Après son adoption par le gouvernement le vendredi 17 août 2018, les partenaires de l’éducation et de la formation ont endossé ce lundi le Paquet-Ef pour les 5 années à venir. Pour mettre en œuvre cet «ambitieux» plan, le Sénégal a besoin du soutien technique et financier des partenaires tels que l’Organisation des Nations unies pour l’éducation, la science et la culture (Unesco), la Coalition des organisations en synergie pour la défense de l’éducation publique (Cosydep), l’Union des associations des élus locaux (Uael), la Fondation du secteur privé pour l’éducation (Fspe) et la Fédération nationale des parents d’élèves du Sénégal (Fenapes), entre autres. Lors de cette rencontre, le directeur exécutif de l’Unesco a fait savoir que «le budget, estimé à 4 832 milliards F Cfa, a un gap financier du cadrage macro-économique estimé à 736 milliards F Cfa pour la période 2018-2022». Selon M. Gwang-Chol Chang, «les intentions de contribution des Partenaires techniques et financiers (Ptf) pour la même période déjà intégrées dans le financement s’élèvent à 268 milliards F Cfa». Malgré ce gap à combler, M. Chang est optimiste quant à la mise en œuvre de ce programme. D’après lui, cet engagement financier sera honoré et «accompagné d’appuis techniques, notamment à travers la mise à disposition de l’expertise nécessaire pour la bonne mise en œuvre du plan ainsi que pour le renforcement des capacités de la partie nationale».

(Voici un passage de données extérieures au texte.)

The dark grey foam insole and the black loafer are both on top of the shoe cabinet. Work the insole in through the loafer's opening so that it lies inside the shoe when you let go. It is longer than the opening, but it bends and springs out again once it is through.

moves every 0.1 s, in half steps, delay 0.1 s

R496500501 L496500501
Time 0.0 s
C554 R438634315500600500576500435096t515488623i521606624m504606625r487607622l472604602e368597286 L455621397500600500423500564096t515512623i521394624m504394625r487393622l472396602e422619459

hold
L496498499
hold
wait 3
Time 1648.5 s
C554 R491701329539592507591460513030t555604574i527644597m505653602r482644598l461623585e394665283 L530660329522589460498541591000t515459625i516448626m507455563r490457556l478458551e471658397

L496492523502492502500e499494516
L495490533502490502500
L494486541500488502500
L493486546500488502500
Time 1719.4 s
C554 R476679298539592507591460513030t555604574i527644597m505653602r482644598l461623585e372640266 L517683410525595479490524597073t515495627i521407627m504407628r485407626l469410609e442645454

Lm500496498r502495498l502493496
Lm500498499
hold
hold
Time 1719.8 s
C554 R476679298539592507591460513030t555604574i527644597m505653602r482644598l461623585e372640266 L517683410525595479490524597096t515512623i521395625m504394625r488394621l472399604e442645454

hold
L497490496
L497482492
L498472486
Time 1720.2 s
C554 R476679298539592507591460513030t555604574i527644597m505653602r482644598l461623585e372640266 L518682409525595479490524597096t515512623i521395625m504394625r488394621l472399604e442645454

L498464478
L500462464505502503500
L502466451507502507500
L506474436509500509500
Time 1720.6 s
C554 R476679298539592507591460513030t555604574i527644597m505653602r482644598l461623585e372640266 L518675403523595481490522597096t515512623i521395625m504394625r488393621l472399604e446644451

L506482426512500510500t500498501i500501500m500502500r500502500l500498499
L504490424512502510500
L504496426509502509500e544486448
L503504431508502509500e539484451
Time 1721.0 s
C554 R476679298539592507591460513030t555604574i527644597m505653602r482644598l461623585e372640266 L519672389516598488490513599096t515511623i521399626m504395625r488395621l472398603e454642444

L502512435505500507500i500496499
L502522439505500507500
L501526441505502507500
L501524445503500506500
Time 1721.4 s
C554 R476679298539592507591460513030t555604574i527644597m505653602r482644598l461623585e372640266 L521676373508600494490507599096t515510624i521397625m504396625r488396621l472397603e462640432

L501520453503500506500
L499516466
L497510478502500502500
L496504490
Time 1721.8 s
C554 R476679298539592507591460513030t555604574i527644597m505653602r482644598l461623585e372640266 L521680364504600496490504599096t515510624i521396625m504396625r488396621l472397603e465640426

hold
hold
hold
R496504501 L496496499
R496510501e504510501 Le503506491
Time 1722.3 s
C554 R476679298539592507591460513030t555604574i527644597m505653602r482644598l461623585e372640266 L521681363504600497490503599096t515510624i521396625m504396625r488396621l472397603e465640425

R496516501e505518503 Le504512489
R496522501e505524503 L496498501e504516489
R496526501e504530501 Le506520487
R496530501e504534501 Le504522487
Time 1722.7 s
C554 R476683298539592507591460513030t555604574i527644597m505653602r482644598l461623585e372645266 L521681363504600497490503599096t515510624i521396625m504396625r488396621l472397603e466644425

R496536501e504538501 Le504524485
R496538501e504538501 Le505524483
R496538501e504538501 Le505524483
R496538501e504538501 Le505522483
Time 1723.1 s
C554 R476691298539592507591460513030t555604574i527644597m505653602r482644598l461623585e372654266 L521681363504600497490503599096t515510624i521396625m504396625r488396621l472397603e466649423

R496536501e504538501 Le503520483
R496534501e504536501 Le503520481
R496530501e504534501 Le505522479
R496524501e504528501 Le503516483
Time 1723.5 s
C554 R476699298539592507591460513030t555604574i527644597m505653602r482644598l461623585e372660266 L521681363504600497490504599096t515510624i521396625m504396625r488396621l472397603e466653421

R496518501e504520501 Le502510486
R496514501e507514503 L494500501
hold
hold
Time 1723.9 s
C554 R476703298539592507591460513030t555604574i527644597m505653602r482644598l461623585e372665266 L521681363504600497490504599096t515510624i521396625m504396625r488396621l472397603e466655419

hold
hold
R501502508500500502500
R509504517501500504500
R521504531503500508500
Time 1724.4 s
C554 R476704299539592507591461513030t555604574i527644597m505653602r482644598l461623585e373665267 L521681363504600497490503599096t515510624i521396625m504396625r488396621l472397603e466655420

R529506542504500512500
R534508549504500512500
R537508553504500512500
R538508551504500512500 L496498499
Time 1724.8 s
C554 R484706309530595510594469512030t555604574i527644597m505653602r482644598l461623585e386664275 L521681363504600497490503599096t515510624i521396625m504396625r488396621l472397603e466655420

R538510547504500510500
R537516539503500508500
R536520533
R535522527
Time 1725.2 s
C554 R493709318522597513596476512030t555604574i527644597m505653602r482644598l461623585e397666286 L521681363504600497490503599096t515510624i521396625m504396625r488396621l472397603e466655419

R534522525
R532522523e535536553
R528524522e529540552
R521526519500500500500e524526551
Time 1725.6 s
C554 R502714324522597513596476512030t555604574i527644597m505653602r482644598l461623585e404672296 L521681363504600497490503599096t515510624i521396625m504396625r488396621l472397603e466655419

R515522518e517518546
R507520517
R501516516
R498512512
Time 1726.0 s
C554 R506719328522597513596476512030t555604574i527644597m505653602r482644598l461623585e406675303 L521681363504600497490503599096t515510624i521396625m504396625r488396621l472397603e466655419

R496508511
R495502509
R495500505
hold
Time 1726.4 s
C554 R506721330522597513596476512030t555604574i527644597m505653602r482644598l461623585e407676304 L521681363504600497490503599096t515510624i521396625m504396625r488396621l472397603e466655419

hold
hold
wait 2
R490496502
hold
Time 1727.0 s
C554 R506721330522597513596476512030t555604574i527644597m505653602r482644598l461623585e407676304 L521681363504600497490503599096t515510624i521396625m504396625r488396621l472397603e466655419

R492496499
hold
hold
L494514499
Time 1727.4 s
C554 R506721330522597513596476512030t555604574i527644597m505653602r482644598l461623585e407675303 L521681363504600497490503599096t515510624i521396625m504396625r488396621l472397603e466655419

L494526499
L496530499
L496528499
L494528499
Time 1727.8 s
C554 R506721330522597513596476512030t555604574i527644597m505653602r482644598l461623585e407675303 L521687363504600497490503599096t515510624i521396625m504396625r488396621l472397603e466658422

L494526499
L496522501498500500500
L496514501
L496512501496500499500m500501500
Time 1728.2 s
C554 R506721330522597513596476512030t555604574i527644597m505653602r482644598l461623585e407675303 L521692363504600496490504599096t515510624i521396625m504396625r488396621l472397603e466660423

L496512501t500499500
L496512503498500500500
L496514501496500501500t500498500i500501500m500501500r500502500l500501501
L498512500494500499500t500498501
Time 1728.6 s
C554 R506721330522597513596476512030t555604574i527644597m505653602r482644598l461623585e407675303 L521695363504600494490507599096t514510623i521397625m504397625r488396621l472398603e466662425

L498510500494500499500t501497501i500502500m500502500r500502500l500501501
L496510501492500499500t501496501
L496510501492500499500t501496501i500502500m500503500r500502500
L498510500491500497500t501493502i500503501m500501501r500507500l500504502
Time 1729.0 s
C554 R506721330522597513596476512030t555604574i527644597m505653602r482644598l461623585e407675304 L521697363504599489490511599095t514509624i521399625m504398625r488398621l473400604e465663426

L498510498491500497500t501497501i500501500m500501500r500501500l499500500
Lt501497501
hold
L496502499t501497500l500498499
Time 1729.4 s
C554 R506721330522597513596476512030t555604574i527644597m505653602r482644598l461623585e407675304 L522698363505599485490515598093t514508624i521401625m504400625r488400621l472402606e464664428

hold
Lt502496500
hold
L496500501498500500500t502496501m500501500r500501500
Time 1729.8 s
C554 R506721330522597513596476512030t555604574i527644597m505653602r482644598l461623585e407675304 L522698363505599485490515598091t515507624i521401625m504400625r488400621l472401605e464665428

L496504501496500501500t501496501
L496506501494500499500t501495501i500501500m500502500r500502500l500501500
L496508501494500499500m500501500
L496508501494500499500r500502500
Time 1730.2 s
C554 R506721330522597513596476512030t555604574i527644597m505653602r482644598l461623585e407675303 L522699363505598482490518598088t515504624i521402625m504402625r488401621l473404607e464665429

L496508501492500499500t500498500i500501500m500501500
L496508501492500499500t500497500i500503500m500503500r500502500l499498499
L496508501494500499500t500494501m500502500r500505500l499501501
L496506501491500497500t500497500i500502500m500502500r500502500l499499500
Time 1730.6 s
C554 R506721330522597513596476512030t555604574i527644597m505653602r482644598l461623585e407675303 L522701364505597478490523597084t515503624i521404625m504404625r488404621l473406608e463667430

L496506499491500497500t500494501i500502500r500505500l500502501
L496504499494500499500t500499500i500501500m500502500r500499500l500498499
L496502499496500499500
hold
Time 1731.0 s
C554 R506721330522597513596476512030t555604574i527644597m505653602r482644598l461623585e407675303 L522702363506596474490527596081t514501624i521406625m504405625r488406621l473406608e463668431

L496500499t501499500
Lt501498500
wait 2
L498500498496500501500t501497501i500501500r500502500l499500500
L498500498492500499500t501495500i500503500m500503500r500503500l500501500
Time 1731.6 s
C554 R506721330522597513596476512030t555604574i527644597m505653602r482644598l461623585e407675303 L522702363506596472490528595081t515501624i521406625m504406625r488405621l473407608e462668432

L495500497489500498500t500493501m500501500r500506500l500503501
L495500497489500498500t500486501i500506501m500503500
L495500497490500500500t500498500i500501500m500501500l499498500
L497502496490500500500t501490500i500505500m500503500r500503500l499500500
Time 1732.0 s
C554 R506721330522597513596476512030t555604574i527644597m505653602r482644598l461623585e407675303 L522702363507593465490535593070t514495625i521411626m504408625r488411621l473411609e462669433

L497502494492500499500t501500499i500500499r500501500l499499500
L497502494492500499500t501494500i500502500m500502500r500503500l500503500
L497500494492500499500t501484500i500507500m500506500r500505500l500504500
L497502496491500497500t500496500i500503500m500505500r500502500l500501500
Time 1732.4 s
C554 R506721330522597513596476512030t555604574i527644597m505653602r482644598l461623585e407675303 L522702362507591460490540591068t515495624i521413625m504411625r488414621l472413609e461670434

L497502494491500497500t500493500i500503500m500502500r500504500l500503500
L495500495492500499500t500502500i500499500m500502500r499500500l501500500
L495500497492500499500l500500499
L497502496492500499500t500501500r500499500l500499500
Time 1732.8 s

Le secrétaire général de la Fenapes a estimé que le Paquet-Ef, mis à jour et fondé sur le principe «du faire ensemble» pour que les enfants et les jeunes maîtrisent les compétences attendues à tous les niveaux d’éducation et de formation, prend en compte leurs préoccupations. Selon Dame Diop, l’objectif c’est de faire en sorte que la société et l’économie sénégalaise trouvent dans le système d’éducation, de formation, de recherche et d’innovation des réponses adaptées et innovantes pour un développement inclusif et durable. Se souciant des problèmes de financement et de gouvernance du système, Cheikh Mbow de la Cosydep soutient que ce sont des défis à relever.
Pour lui, «le Sénégal est champion en termes de ressources injectées dans le système, mais malgré tout nous ne faisons pas les meilleurs résultats». Cheikh Mbow demande ainsi une optimisation des ressources pour une éducation de qualité, mais aussi pour garantir l’accès et la réussite dans le système à la majeure partie des jeunes et des enfants. Faisant référence à des études réalisées par l’Ansd et la Cosydep, M. Mbow rappelle que 1,5 million d’enfants sont laissés en rade par le système éducatif. Ce qu’il juge inacceptable en 2018, soutenant que les données ne sont pas faites pour être contemplées, mais pour pousser à agir. Selon lui, il y a une différence entre l’intention et la mise en œuvre. La Cosydep invite les partenaires et les organisations communautaires à être vigilants pour que ces intentions puissent être traduites en réalité.